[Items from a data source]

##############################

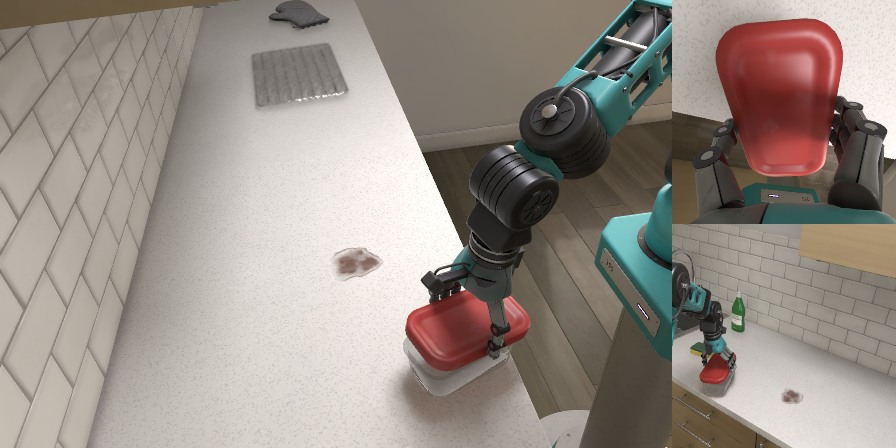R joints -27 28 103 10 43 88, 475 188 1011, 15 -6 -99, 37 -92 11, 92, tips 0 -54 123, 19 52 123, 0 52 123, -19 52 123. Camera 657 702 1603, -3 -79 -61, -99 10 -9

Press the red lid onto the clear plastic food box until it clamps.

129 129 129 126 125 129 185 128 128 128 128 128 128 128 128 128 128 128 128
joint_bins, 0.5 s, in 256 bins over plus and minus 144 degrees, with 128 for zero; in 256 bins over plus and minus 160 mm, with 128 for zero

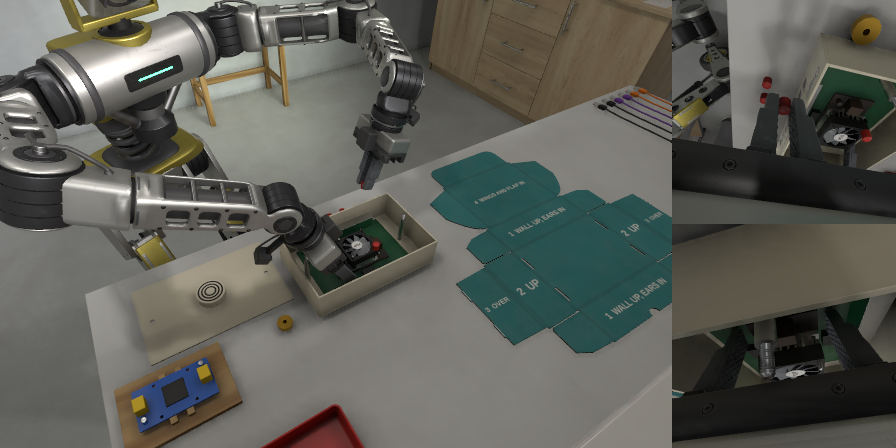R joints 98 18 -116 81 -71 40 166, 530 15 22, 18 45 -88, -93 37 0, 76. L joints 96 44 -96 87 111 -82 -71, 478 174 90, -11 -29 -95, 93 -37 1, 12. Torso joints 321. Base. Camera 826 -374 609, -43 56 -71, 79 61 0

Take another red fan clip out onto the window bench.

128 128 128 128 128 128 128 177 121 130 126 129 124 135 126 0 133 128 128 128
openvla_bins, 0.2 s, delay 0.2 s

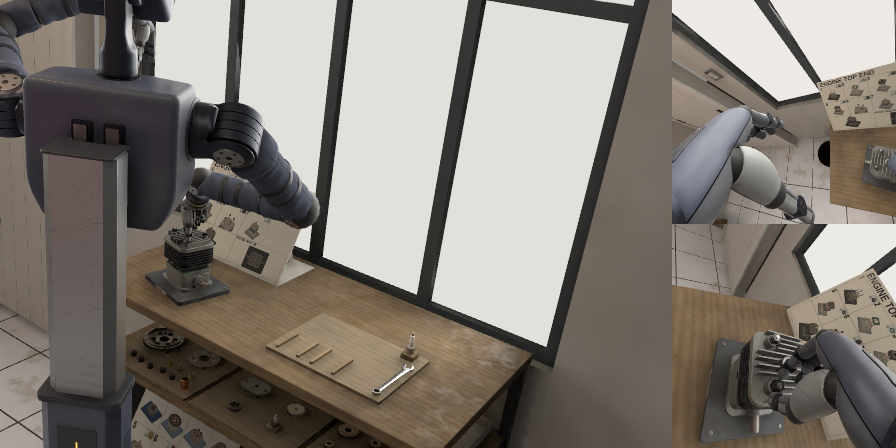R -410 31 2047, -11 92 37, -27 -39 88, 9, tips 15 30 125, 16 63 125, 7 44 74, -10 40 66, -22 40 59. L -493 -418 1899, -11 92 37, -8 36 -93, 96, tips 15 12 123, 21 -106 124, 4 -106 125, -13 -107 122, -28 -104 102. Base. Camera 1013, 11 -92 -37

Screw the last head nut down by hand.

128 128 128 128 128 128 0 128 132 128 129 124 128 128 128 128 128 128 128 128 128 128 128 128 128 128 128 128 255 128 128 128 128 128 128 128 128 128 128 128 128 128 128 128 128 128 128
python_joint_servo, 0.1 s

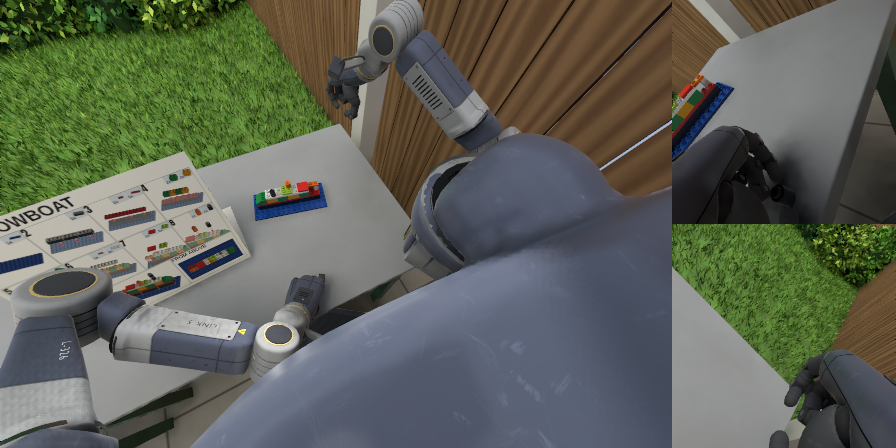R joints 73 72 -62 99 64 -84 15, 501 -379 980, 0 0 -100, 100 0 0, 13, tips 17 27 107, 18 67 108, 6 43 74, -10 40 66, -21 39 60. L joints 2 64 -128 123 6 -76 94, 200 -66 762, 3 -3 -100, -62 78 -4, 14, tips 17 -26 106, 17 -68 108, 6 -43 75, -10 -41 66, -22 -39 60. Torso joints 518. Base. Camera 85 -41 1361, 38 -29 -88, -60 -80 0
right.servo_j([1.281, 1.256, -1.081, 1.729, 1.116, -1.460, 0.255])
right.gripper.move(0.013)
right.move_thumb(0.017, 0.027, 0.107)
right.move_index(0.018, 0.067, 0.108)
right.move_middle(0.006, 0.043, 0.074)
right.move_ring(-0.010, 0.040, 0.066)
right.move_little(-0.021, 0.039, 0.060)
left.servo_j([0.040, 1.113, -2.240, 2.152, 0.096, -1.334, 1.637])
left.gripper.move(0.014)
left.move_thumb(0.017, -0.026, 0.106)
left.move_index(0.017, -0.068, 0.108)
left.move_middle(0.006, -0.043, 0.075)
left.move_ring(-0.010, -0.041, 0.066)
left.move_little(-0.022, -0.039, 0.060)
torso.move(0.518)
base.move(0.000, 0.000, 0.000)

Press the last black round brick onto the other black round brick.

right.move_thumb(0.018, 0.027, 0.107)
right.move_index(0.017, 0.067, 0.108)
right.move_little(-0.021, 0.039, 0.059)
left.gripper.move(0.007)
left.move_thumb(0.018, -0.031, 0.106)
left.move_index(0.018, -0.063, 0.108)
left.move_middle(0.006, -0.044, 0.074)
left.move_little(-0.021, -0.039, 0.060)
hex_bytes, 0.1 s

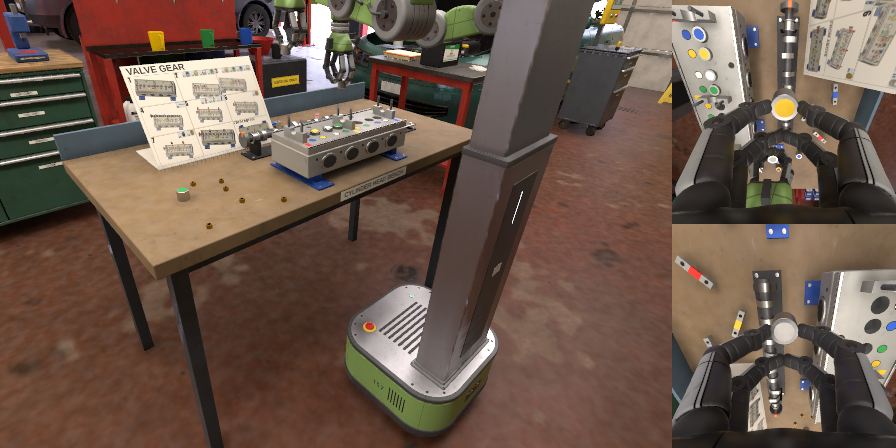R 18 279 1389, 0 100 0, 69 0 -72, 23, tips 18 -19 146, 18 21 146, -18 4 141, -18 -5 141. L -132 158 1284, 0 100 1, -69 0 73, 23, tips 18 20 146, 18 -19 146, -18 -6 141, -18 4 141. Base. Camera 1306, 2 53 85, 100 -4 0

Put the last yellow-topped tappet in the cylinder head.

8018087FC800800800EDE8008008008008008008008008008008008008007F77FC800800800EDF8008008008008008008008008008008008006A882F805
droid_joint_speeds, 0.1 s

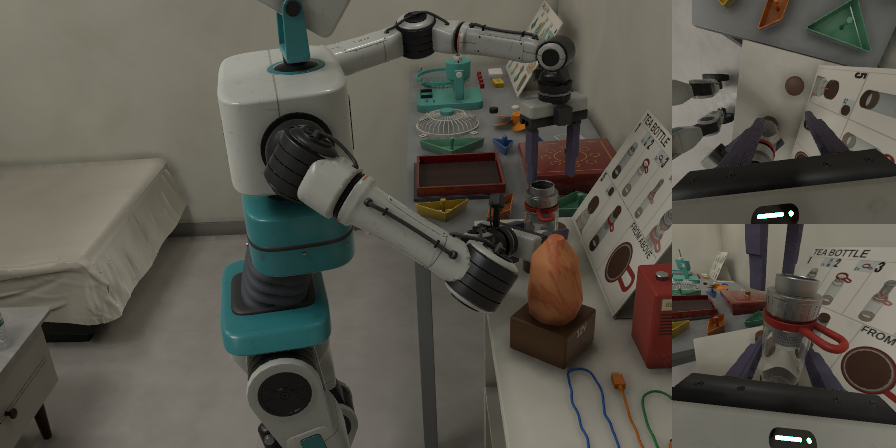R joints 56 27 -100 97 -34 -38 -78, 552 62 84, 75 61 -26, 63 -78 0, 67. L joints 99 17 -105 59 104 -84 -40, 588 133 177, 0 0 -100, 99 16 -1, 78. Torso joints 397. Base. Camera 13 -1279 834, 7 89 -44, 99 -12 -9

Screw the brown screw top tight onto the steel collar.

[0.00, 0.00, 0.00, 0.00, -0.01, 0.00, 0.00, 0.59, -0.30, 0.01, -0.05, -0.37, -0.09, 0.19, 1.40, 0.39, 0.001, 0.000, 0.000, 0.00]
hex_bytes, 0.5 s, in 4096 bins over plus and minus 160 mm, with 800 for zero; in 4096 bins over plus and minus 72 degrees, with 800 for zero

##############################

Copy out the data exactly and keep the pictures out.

R joints -27 28 103 10 43 88, 475 188 1011, 15 -6 -99, 37 -92 11, 92, tips 0 -54 123, 19 52 123, 0 52 123, -19 52 123. Camera 657 702 1603, -3 -79 -61, -99 10 -9

Press the red lid onto the clear plastic food box until it clamps.

129 129 129 126 125 129 185 128 128 128 128 128 128 128 128 128 128 128 128
joint_bins, 0.5 s, in 256 bins over plus and minus 144 degrees, with 128 for zero; in 256 bins over plus and minus 160 mm, with 128 for zero

R joints 98 18 -116 81 -71 40 166, 530 15 22, 18 45 -88, -93 37 0, 76. L joints 96 44 -96 87 111 -82 -71, 478 174 90, -11 -29 -95, 93 -37 1, 12. Torso joints 321. Base. Camera 826 -374 609, -43 56 -71, 79 61 0

Take another red fan clip out onto the window bench.

128 128 128 128 128 128 128 177 121 130 126 129 124 135 126 0 133 128 128 128
openvla_bins, 0.2 s, delay 0.2 s

R -410 31 2047, -11 92 37, -27 -39 88, 9, tips 15 30 125, 16 63 125, 7 44 74, -10 40 66, -22 40 59. L -493 -418 1899, -11 92 37, -8 36 -93, 96, tips 15 12 123, 21 -106 124, 4 -106 125, -13 -107 122, -28 -104 102. Base. Camera 1013, 11 -92 -37

Screw the last head nut down by hand.

128 128 128 128 128 128 0 128 132 128 129 124 128 128 128 128 128 128 128 128 128 128 128 128 128 128 128 128 255 128 128 128 128 128 128 128 128 128 128 128 128 128 128 128 128 128 128
python_joint_servo, 0.1 s

R joints 73 72 -62 99 64 -84 15, 501 -379 980, 0 0 -100, 100 0 0, 13, tips 17 27 107, 18 67 108, 6 43 74, -10 40 66, -21 39 60. L joints 2 64 -128 123 6 -76 94, 200 -66 762, 3 -3 -100, -62 78 -4, 14, tips 17 -26 106, 17 -68 108, 6 -43 75, -10 -41 66, -22 -39 60. Torso joints 518. Base. Camera 85 -41 1361, 38 -29 -88, -60 -80 0
right.servo_j([1.281, 1.256, -1.081, 1.729, 1.116, -1.460, 0.255])
right.gripper.move(0.013)
right.move_thumb(0.017, 0.027, 0.107)
right.move_index(0.018, 0.067, 0.108)
right.move_middle(0.006, 0.043, 0.074)
right.move_ring(-0.010, 0.040, 0.066)
right.move_little(-0.021, 0.039, 0.060)
left.servo_j([0.040, 1.113, -2.240, 2.152, 0.096, -1.334, 1.637])
left.gripper.move(0.014)
left.move_thumb(0.017, -0.026, 0.106)
left.move_index(0.017, -0.068, 0.108)
left.move_middle(0.006, -0.043, 0.075)
left.move_ring(-0.010, -0.041, 0.066)
left.move_little(-0.022, -0.039, 0.060)
torso.move(0.518)
base.move(0.000, 0.000, 0.000)

Press the last black round brick onto the other black round brick.

right.move_thumb(0.018, 0.027, 0.107)
right.move_index(0.017, 0.067, 0.108)
right.move_little(-0.021, 0.039, 0.059)
left.gripper.move(0.007)
left.move_thumb(0.018, -0.031, 0.106)
left.move_index(0.018, -0.063, 0.108)
left.move_middle(0.006, -0.044, 0.074)
left.move_little(-0.021, -0.039, 0.060)
hex_bytes, 0.1 s

R 18 279 1389, 0 100 0, 69 0 -72, 23, tips 18 -19 146, 18 21 146, -18 4 141, -18 -5 141. L -132 158 1284, 0 100 1, -69 0 73, 23, tips 18 20 146, 18 -19 146, -18 -6 141, -18 4 141. Base. Camera 1306, 2 53 85, 100 -4 0

Put the last yellow-topped tappet in the cylinder head.

8018087FC800800800EDE8008008008008008008008008008008008008007F77FC800800800EDF8008008008008008008008008008008008006A882F805
droid_joint_speeds, 0.1 s

R joints 56 27 -100 97 -34 -38 -78, 552 62 84, 75 61 -26, 63 -78 0, 67. L joints 99 17 -105 59 104 -84 -40, 588 133 177, 0 0 -100, 99 16 -1, 78. Torso joints 397. Base. Camera 13 -1279 834, 7 89 -44, 99 -12 -9

Screw the brown screw top tight onto the steel collar.

[0.00, 0.00, 0.00, 0.00, -0.01, 0.00, 0.00, 0.59, -0.30, 0.01, -0.05, -0.37, -0.09, 0.19, 1.40, 0.39, 0.001, 0.000, 0.000, 0.00]
hex_bytes, 0.5 s, in 4096 bins over plus and minus 160 mm, with 800 for zero; in 4096 bins over plus and minus 72 degrees, with 800 for zero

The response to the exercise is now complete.